1990 Scottish Cup Final
- Event: 1989–90 Scottish Cup
| Aberdeen | Celtic |
| 0 | 0 |
- (after extra time) (Aberdeen won 9–8 on penalties)
- Date: 12 May 1990
- Venue: Hampden Park, Glasgow
- Referee: George Smith
- Attendance: 60,493

= 1990 Scottish Cup final =

The 1990 Scottish Cup Final was the 105th final of the Scottish Cup, Scottish football's most prestigious knock-out association football competition. The match took place at Hampden Park on 12 May 1990 and was contested by Scottish Premier Division clubs Aberdeen and Celtic. It was Aberdeen's 13th and Celtic's 45th Scottish Cup Final.

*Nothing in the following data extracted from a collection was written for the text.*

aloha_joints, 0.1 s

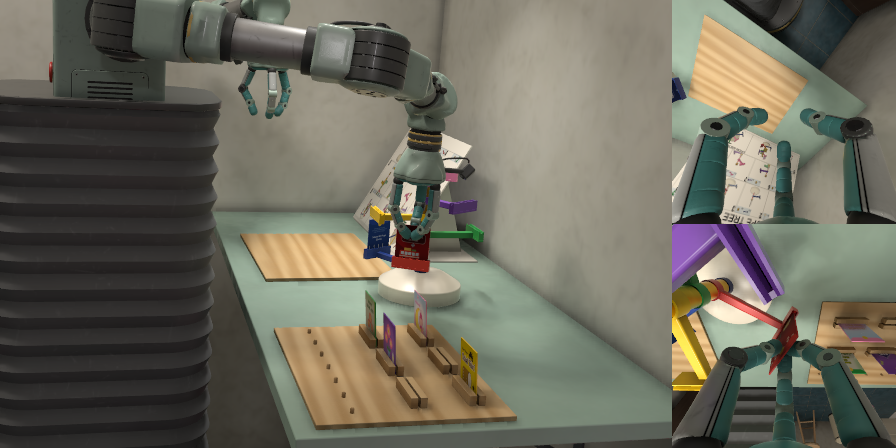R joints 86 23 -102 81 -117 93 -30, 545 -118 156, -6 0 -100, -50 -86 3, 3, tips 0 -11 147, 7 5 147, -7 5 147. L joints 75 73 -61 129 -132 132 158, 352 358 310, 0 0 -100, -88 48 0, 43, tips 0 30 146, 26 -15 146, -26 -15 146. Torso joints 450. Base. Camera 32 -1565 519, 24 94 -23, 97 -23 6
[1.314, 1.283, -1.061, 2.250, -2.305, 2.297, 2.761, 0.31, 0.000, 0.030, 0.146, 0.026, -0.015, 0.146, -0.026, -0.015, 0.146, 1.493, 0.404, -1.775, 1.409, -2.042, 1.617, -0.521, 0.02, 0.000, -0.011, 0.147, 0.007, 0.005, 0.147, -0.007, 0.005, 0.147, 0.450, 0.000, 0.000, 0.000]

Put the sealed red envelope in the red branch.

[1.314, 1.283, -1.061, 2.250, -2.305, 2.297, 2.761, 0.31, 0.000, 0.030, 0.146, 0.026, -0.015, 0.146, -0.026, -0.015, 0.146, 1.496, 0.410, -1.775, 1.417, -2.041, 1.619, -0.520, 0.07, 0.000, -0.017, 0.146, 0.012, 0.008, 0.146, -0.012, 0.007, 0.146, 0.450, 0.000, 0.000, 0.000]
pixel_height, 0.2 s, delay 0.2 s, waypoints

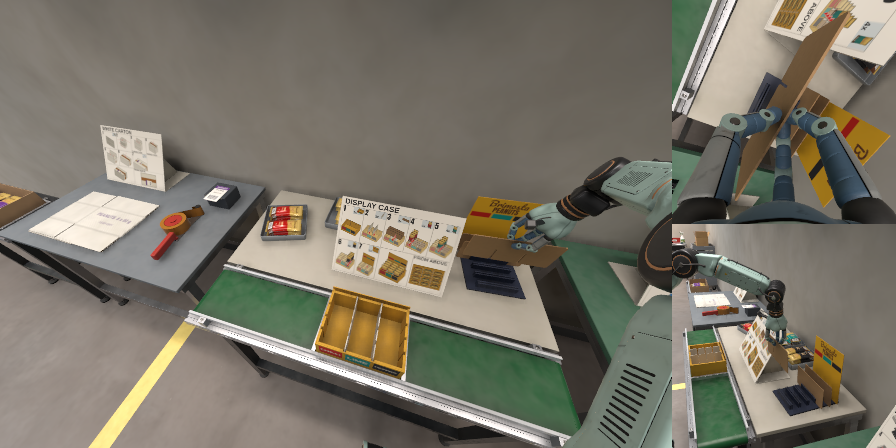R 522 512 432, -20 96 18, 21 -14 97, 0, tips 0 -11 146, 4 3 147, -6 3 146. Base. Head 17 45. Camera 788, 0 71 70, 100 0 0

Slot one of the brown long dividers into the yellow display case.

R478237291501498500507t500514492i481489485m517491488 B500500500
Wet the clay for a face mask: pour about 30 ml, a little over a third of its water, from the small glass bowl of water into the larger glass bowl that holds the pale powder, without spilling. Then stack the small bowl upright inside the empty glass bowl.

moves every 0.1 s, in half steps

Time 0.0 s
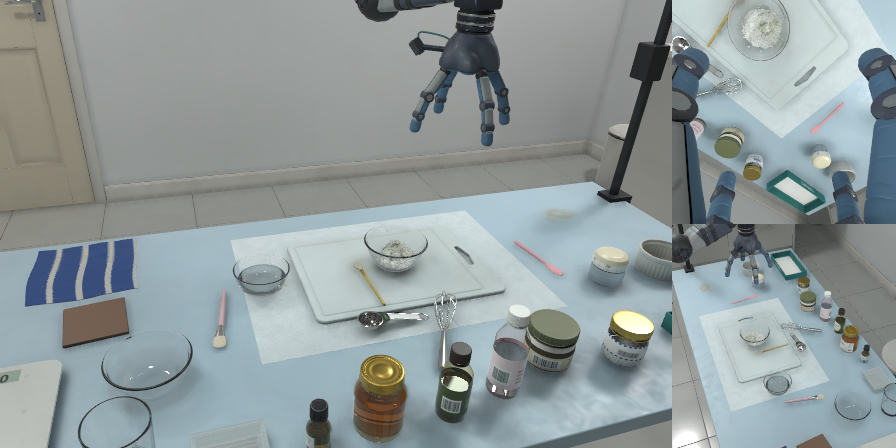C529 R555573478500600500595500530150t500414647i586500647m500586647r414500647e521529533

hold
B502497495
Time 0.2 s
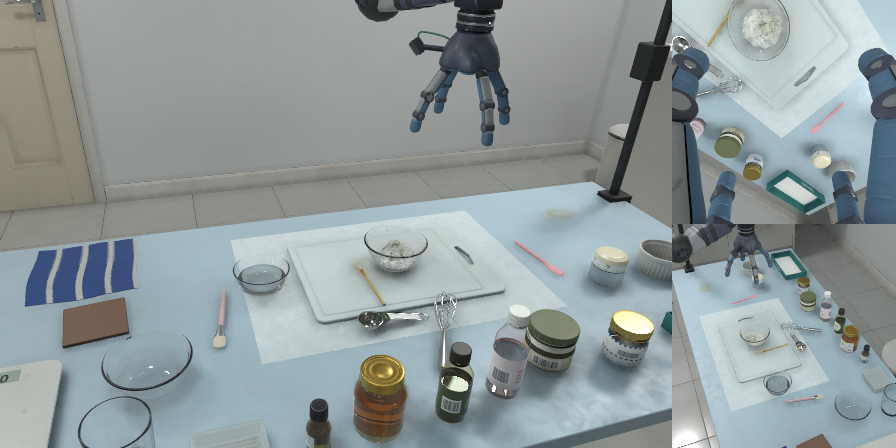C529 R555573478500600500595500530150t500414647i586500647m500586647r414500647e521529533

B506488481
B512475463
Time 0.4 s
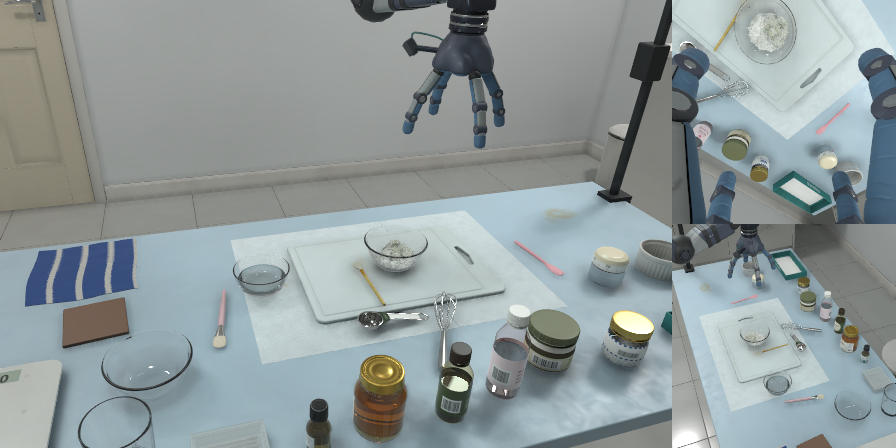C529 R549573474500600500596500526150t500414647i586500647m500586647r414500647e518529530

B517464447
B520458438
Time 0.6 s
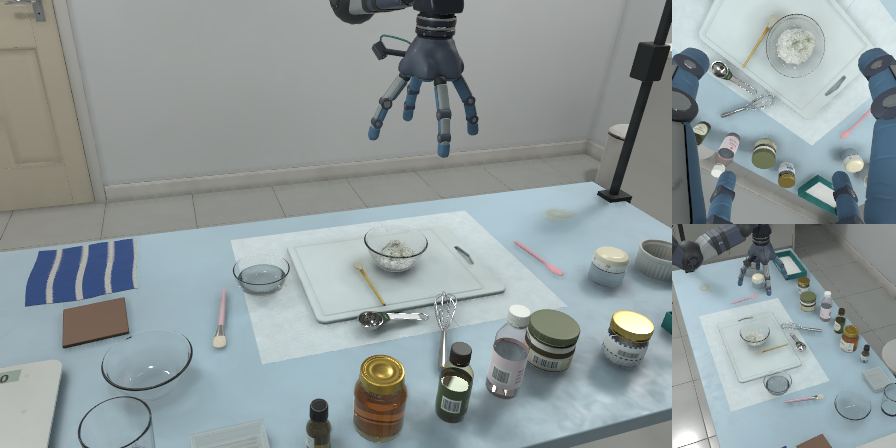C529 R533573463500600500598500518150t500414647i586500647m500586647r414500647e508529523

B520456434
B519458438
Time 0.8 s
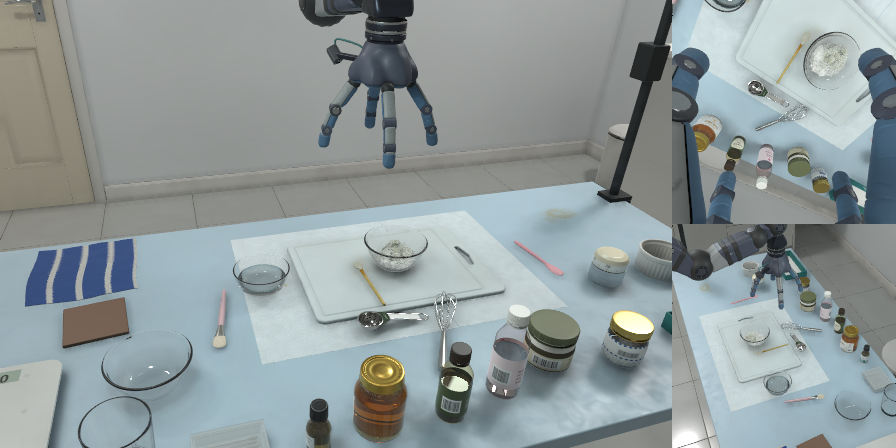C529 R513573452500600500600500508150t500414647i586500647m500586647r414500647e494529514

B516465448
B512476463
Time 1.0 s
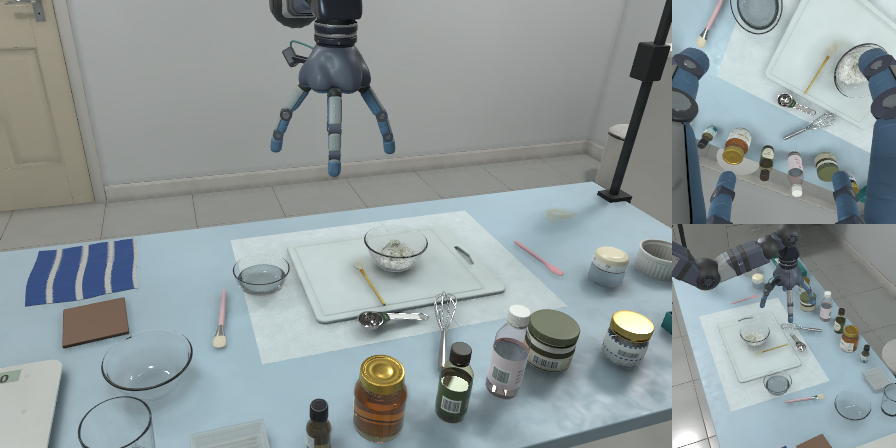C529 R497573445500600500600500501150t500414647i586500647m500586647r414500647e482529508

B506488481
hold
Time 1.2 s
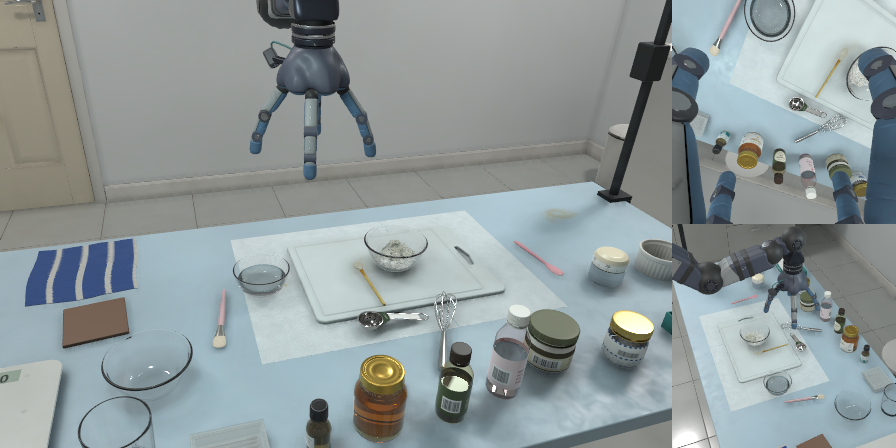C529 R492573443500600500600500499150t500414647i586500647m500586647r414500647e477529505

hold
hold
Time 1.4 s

The clubs had previously met at the same stage of the tournament on five occasions. Celtic were the defending champions of the competition from the previous two seasons having defeated Rangers and Dundee United respectively.

As Scottish Premier Division clubs, Aberdeen and Celtic both entered the competition in the third round. Aberdeen won all of their four fixtures before the final on their first attempt whilst Celtic needed one replay to see off Premier Division club Dunfermline Athletic in the quarter-finals. Aberdeen knocked out Division One clubs Partick Thistle and Morton before defeating Premier Division clubs Heart of Midlothian and Dundee United before the final. Celtic also defeated two Division One clubs as well as Old Firm and Premier Division rivals Rangers in the fourth round.

The match was Celtic's 45th appearance in the final while it was Aberdeen's 13th. Both clubs had met in the final on five occasions beforehand in 1937, 1954, 1967, 1970 and 1984 with Celtic winning three over Aberdeen's two. Celtic had previously won the tournament 29 times whilst Aberdeen only six times, four coming in the previous nine seasons. Aberdeen were favourites to win the match on this occasion having finished well ahead of Celtic in the league, and having beaten the Glasgow side 3–1 at Parkhead a mere ten days earlier.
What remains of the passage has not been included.